Abstract We have analysed Herschel observations of M31, using the ppmap procedure. The resolution of ppmap images is sufficient ($\sim 31\, {\rm pc}$ on M31) that we can analyse far-IR dust emission on the scale of giant molecular clouds. By comparing ppmap estimates of the far-IR emission optical depth at $300\, \mu {\rm m}\, (\tau _{{300}})$, and the near-IR extinction optical depth at $1.1\, \mu {\rm m}\, (\tau _{{1.1}})$ obtained from the reddening of Red Giant Branch (RGB) stars, we show that the ratio ${\cal R}^{\mathrm{ obs.}}_\tau \equiv \tau _{{1.1}}/\tau _{{300}}$ falls in the range $500\lesssim {\cal R}^{\mathrm{ obs.}}_\tau \lesssim 1500$. Such low values are incompatible with many commonly used theoretical dust models, which predict values of ${\cal R}^{\mathrm{ model}}_\kappa \equiv \kappa _{{1.1}}/\kappa _{{300}}$ (where κ is the dust opacity coefficient) in the range $2500\lesssim {\cal R}^{\mathrm{ model}}_\kappa \lesssim 4000$. That is, unless a large fraction, $\gtrsim 60{{\ \rm per\ cent}}$, of the dust emitting at $300\, \mu {\rm m}$ is in such compact sources that they are unlikely to intercept the lines of sight to a distributed population like RGB stars.

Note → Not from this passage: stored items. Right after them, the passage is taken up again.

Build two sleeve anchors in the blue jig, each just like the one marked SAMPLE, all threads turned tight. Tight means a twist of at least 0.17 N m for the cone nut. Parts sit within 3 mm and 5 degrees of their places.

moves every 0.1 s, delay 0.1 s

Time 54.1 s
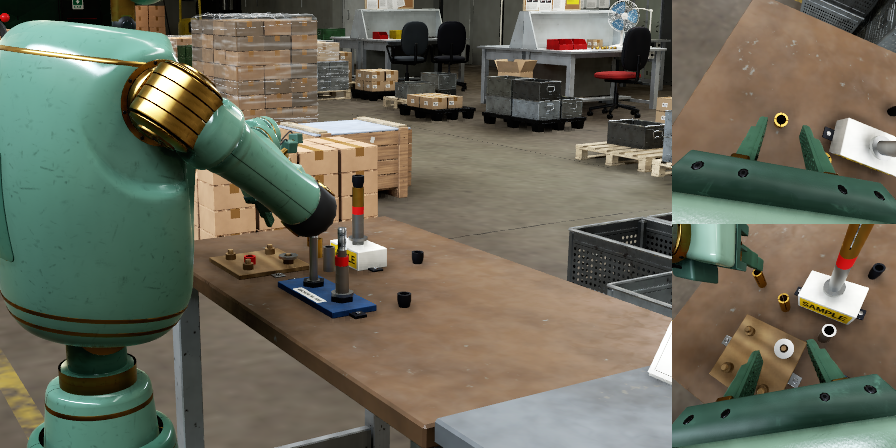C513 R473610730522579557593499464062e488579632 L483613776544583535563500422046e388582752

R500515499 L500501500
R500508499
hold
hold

This is not a new result: variants obtained using different observations and/or different wavelengths have already been reported by other studies. We present two analytic arguments for why it is unlikely that $\gtrsim 60{{\ \rm per\ cent}}$ of the emitting dust is in sufficiently compact sources. Therefore it may be necessary to explore the possibility that the discrepancy between observed values of ${\cal R}^{\mathrm{ obs.}}_\tau$ and theoretical values of ${\cal R}^{\mathrm{ model}}_\kappa$ is due to limitations in existing dust models. ppmap also allows us to derive optical-depth weighted mean values for the emissivity index, β ≡ −dln (κλ)/dln (λ), and the dust temperature, T, denoted ${\bar{\beta }}$ and ${\bar{T}}$. We show that, in M31, ${\cal R}^{\mathrm{ obs.}}_\tau$ is anticorrelated with ${\bar{\beta }}$ according to ${\cal R}^{\mathrm{ obs.}}_\tau \simeq 2042(\pm 24)-557(\pm 10){\bar{\beta }}$. If confirmed, this provides a challenging constraint on the nature of interstellar dust in M31.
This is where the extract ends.